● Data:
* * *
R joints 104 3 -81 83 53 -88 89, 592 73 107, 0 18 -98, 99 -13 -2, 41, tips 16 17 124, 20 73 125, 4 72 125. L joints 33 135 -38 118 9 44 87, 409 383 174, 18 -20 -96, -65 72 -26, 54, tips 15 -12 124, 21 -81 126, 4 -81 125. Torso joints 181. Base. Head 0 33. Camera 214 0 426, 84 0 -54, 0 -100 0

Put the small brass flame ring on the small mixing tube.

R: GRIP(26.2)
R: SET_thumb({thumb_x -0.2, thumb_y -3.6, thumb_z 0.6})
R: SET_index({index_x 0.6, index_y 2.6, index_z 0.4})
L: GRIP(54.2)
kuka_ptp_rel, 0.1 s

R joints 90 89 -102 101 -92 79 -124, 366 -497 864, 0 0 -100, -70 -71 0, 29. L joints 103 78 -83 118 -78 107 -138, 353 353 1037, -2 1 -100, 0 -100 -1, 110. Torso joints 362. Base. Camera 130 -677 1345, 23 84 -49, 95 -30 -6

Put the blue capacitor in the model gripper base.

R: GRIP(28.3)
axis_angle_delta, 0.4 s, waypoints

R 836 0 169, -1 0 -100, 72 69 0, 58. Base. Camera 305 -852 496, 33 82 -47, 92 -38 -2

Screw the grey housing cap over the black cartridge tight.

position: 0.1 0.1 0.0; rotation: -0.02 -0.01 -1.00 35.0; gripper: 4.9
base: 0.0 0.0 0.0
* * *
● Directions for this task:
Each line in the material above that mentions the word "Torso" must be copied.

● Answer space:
R joints 104 3 -81 83 53 -88 89, 592 73 107, 0 18 -98, 99 -13 -2, 41, tips 16 17 124, 20 73 125, 4 72 125. L joints 33 135 -38 118 9 44 87, 409 383 174, 18 -20 -96, -65 72 -26, 54, tips 15 -12 124, 21 -81 126, 4 -81 125. Torso joints 181. Base. Head 0 33. Camera 214 0 426, 84 0 -54, 0 -100 0
R joints 90 89 -102 101 -92 79 -124, 366 -497 864, 0 0 -100, -70 -71 0, 29. L joints 103 78 -83 118 -78 107 -138, 353 353 1037, -2 1 -100, 0 -100 -1, 110. Torso joints 362. Base. Camera 130 -677 1345, 23 84 -49, 95 -30 -6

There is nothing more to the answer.